African Studies Quarterly
Through an impressive study combining a historian’s analysis of archival and published sources with an anthropologist’s fieldwork in Africa and Alabama, Diouf provides a narrative of the Clotilda Africans and an insightful discourse on race within the United States… Diouf’s highly accessible study will certainly stimulate intense discussion among academics, students, and, hopefully, Americans in general.

Civil War Book review
Diouf immerses the reader in the diversity and complexity of Africa; especially of those nations from which the one-hundred and ten were taken. The narrative is patient, disciplined, compelling, and brave, never shying away from the central role that Africans, in this case the Dahomey, played in the enslavement of other Africans. Every significant phase of the middle passage is captured and each detail, however subtle, is portrayed vividly. Diouf is remarkably successful at making the African captives real human beings.

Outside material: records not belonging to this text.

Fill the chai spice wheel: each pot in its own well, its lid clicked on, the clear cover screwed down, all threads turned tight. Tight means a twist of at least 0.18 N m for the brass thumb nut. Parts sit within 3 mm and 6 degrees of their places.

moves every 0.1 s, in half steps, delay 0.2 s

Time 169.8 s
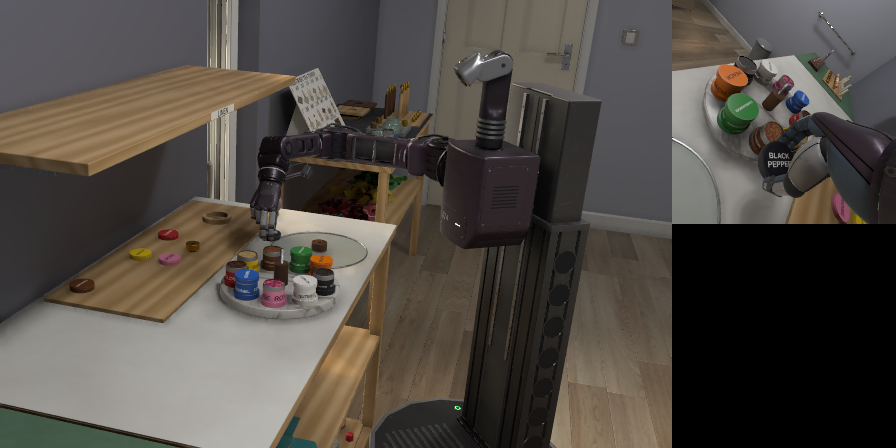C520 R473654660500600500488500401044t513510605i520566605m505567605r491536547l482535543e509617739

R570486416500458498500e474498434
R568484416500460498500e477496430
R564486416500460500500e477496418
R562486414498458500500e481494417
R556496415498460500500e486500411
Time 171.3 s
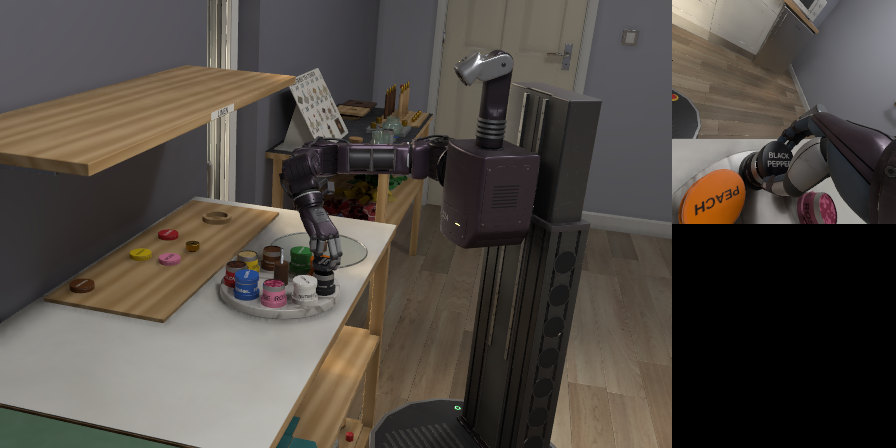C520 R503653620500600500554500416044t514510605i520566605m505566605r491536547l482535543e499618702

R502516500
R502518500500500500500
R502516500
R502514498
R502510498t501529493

This is especially true with regard to the man who became Cudjo Lewis, whose life, among all of the Africans taken on the Clotilda, was the most thoroughly documented. These chapters deserve, if not absolutely demand, the attention of all writers interested in the Atlantic slave trade (…)

QBR The Black Book Review
Dreams of Africa in Alabama reads as a novel, yet it is the product of rigorous research (performed both in the United States and in Benin) as attested to by the prominent place allotted to archival material in the bibliography. As we are celebrating the bicen-tennial of the official abolition of slave trade by Great Britain and the United States, Dreams of Africa in Alabama offers an invaluable window into the experience of no less than twelve million African deportees onto the Americas.

Choice
For many students of African American history, the story of the Clotilda, the last slave ship to arrive in the US, will be a surprise. More surprising yet is the story of this group of Africans who preserved their sense of being African and just after the Civil War created a community that survived into the 20th century–African Town near Mobile, Alabama (…) this important contribution provides readers with the opportunity to consider African culture, its survival even under slavery, its sense of community with roots in West Africa, and the difficulties of maintaining community in a segregated and increasingly Jim Crow South in the late 19th century. 

Mobile Press Register
The extraordinary story of the Clotilda, Africatown and Cudjo Lewis has long begged for a competent scholarly analysis, at last a new book provides it. Dreams of Africa in Alabamais a compelling work greounded in prodigious research on multiple continents…. [The book] stands as a moving memorial to the indomitable spirit of a small group of Africans who managed to maintain their dignity and their humanity on an unfamiliar and often hostile shore.